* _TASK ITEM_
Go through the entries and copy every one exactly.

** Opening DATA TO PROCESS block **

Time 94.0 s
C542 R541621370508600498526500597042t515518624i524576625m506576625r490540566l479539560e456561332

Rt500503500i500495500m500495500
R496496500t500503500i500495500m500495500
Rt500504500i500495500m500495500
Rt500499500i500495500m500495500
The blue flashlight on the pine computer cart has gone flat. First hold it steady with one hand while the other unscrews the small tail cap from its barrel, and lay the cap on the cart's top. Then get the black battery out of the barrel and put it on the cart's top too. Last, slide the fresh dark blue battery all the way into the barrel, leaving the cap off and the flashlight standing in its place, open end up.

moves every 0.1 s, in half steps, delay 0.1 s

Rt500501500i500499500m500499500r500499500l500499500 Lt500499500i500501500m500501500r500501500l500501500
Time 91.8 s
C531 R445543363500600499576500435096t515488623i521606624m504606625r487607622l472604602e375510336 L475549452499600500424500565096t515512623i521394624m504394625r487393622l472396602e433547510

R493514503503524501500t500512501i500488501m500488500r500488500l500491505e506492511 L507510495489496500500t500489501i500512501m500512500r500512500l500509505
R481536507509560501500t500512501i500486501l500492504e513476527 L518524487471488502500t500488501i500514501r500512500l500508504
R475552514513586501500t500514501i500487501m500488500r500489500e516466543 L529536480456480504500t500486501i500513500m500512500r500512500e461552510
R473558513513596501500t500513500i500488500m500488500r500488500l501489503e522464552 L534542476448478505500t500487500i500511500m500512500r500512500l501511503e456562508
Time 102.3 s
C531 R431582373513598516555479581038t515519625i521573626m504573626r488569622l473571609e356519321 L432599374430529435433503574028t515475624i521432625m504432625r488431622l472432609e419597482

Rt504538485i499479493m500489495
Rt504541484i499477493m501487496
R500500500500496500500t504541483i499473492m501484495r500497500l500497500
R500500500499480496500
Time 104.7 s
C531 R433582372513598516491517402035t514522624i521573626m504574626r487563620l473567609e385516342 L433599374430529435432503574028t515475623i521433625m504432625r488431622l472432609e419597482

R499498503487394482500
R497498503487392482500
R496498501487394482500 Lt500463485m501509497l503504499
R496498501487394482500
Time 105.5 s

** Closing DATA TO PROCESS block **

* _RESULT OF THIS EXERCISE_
Time 94.0 s
C542 R541621370508600498526500597042t515518624i524576625m506576625r490540566l479539560e456561332

Rt500503500i500495500m500495500
R496496500t500503500i500495500m500495500
Rt500504500i500495500m500495500
Rt500499500i500495500m500495500
The blue flashlight on the pine computer cart has gone flat. First hold it steady with one hand while the other unscrews the small tail cap from its barrel, and lay the cap on the cart's top. Then get the black battery out of the barrel and put it on the cart's top too. Last, slide the fresh dark blue battery all the way into the barrel, leaving the cap off and the flashlight standing in its place, open end up.

moves every 0.1 s, in half steps, delay 0.1 s

Rt500501500i500499500m500499500r500499500l500499500 Lt500499500i500501500m500501500r500501500l500501500
Time 91.8 s
C531 R445543363500600499576500435096t515488623i521606624m504606625r487607622l472604602e375510336 L475549452499600500424500565096t515512623i521394624m504394625r487393622l472396602e433547510

R493514503503524501500t500512501i500488501m500488500r500488500l500491505e506492511 L507510495489496500500t500489501i500512501m500512500r500512500l500509505
R481536507509560501500t500512501i500486501l500492504e513476527 L518524487471488502500t500488501i500514501r500512500l500508504
R475552514513586501500t500514501i500487501m500488500r500489500e516466543 L529536480456480504500t500486501i500513500m500512500r500512500e461552510
R473558513513596501500t500513500i500488500m500488500r500488500l501489503e522464552 L534542476448478505500t500487500i500511500m500512500r500512500l501511503e456562508
Time 102.3 s
C531 R431582373513598516555479581038t515519625i521573626m504573626r488569622l473571609e356519321 L432599374430529435433503574028t515475624i521432625m504432625r488431622l472432609e419597482

Rt504538485i499479493m500489495
Rt504541484i499477493m501487496
R500500500500496500500t504541483i499473492m501484495r500497500l500497500
R500500500499480496500
Time 104.7 s
C531 R433582372513598516491517402035t514522624i521573626m504574626r487563620l473567609e385516342 L433599374430529435432503574028t515475623i521433625m504432625r488431622l472432609e419597482

R499498503487394482500
R497498503487392482500
R496498501487394482500 Lt500463485m501509497l503504499
R496498501487394482500
Time 105.5 s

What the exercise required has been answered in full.